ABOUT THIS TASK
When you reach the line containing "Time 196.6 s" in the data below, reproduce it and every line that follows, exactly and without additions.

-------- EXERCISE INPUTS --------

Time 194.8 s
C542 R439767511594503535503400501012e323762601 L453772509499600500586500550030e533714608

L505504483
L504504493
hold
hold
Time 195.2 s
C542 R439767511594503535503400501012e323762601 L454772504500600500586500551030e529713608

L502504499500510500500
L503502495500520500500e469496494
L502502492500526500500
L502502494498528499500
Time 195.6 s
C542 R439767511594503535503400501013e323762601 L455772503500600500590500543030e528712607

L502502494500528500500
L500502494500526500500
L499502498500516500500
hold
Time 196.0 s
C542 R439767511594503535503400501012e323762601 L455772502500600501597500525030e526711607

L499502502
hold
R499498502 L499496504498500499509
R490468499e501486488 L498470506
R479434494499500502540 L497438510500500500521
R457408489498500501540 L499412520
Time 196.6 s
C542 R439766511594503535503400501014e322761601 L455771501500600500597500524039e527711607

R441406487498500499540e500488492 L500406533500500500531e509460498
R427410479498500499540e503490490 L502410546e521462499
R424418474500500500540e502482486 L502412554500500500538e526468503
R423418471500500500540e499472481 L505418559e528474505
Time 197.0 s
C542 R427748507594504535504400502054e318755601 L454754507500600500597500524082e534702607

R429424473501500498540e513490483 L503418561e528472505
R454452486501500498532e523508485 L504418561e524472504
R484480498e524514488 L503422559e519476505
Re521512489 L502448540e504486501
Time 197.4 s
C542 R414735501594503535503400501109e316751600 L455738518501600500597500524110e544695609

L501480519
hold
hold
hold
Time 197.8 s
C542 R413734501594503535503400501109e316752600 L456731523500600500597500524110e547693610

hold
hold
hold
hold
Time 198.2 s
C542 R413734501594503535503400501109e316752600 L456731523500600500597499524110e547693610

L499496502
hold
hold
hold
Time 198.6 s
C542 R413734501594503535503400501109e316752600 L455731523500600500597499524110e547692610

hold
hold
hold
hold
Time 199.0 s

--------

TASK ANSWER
Time 196.6 s
C542 R439766511594503535503400501014e322761601 L455771501500600500597500524039e527711607

R441406487498500499540e500488492 L500406533500500500531e509460498
R427410479498500499540e503490490 L502410546e521462499
R424418474500500500540e502482486 L502412554500500500538e526468503
R423418471500500500540e499472481 L505418559e528474505
Time 197.0 s
C542 R427748507594504535504400502054e318755601 L454754507500600500597500524082e534702607

R429424473501500498540e513490483 L503418561e528472505
R454452486501500498532e523508485 L504418561e524472504
R484480498e524514488 L503422559e519476505
Re521512489 L502448540e504486501
Time 197.4 s
C542 R414735501594503535503400501109e316751600 L455738518501600500597500524110e544695609

L501480519
hold
hold
hold
Time 197.8 s
C542 R413734501594503535503400501109e316752600 L456731523500600500597500524110e547693610

hold
hold
hold
hold
Time 198.2 s
C542 R413734501594503535503400501109e316752600 L456731523500600500597499524110e547693610

L499496502
hold
hold
hold
Time 198.6 s
C542 R413734501594503535503400501109e316752600 L455731523500600500597499524110e547692610

hold
hold
hold
hold
Time 199.0 s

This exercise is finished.